In this chapter, I introduce the concept of the political logic of memory. This idea will become central to the broader thesis as I go on to navigate the construction of collective memory of the forced disappearances of the 1970s and 80s among Argentinians today, using the Parque de la Memoria as a prism to guide me. By political logic of memory, I take to mean the set of internal organising principles that govern the set of representations, discourses and practices through which meaning is attributed to the recent violent past and a project for a future politics is delineated. The concept of a logic, and a political logic, calls attention to the way that the collective memory of a society, although dynamic, contested and plural, is not a random constellation. Rather, beginning in this chapter and throughout this thesis, I hope to show how the construction and re-construction, configuration and re-configuration of collective memory in Argentina is organised according to two political logics that inform and underpin what are often exhilaratingly novel and innovative cultural, social and political interventions among human rights actors operating within this field as to how the past might be read, re-read, written, re-written, represented and thus remembered. The central claim that I shall want to make is that Argentine collective memory has a cultural biography in which it operates according to two political logics of memory. And that these logics can be understood as regulating the memory of the disappeared not in accordance with the logic of the human rights actors but that of society.

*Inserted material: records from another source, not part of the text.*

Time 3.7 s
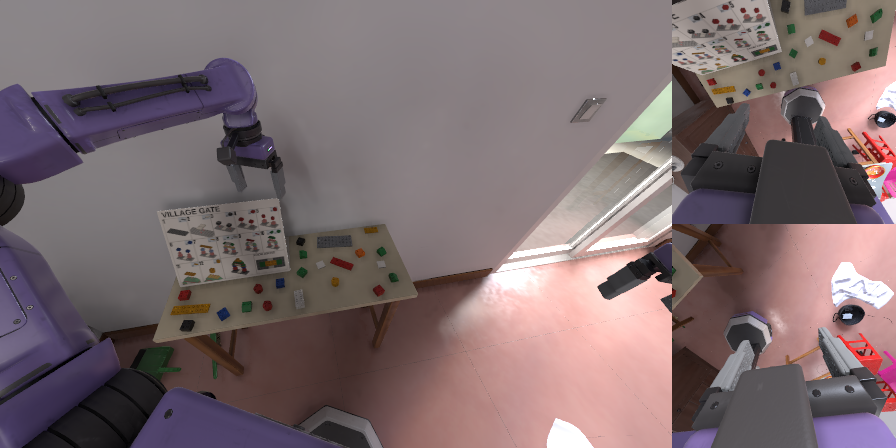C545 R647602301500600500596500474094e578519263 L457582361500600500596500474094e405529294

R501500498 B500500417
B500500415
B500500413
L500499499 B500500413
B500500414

I proceed in four stages. Firstly, I introduce the work of Judith Butler on Frames of War (2006, 2010) as frames that operate in a symbiotic relationship with what she calls ‘norms of
recognition’ within an overall ‘field of representability’. Critically appraising Butler’s theory on the grievability of lives, I show how the idea of the frames of the memory of violence provides a penetrative vocabulary for thinking through the complex relationship(s) between memory, mourning and politics in a post-conflict society such as Argentina. I deepen the notion of memory as situating within a visual and discursive field by turning to Andreas Huyssen’s (2003) work in part two. In part three, I consider Jenny Edkins’ (2011) argument that there are two ways of doing politics when persons go missing, and use this as the basis to tease out the importance of the concept of the political logic of memory. I conclude by trying to bring the field, frames and political logics of memory back together.